The largest ever proof is that of the Boolean Pythagorean Triples problem, which weighs in at 200 terabytes. (Read the gory details.) This proof was generated by a SAT solver, a piece of software capable of finding a model of a set of assertions written in Boolean logic, or if no such model exists, proving that fact. It is without doubt a mathematical proof, one that is overwhelmingly too large for a human being to survey. At most we can survey tiny but arbitrary parts of it, which may be a means of establishing confidence in its correctness.

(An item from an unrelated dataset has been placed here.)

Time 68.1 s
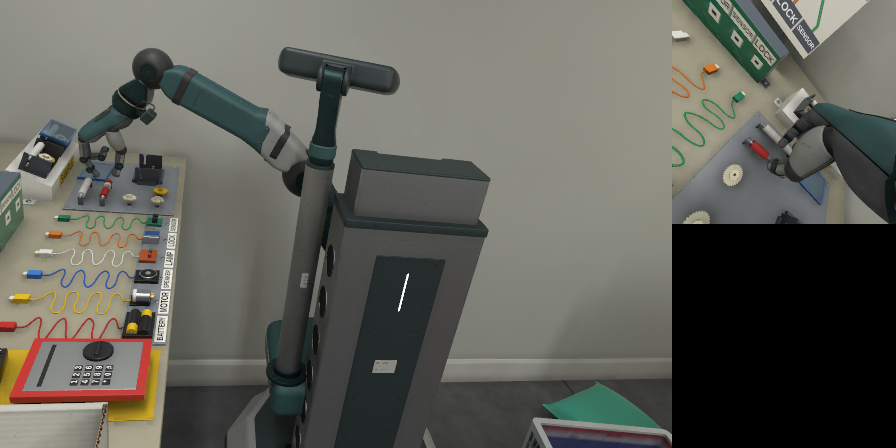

My favourite example though is the non-existence of a projective plane of order 10. When I was an undergraduate at Caltech, Prof Herbert Ryser stressed the importance of settling this question. What is strange is that such a plane could be represented by an incidence matrix of zeros and ones, 111×111. A huge but finite search. Such a search was carried out and the question settled negatively in 1989, too late for Ryser, who had died in 1985. The result has major implications for combinatorics despite the absence of a surveyable proof. It was confirmed recently with the help of a SAT solver, and therefore has been proved in logic, even though the proof is colossal.
People are legitimately uneasy about being wholly dependent on a piece of software. This cannot be compared to astronomers using a powerful telescope to observe stars far too faint for the human eye, because observational error has always been an inherent part of all empirical science. Mathematics is supposed to be different. We have to take this proof at least somewhat on faith, and yet the theorem statement cannot be dismissed as trivial.
It seems we are forced to be pragmatic and accept the amplification of human reasoning by machine. This does not mean that mathematics has become empirical: extensive numerical calculations suggest that the Riemann hypothesis is true, but absolutely nobody accepts that as a proof.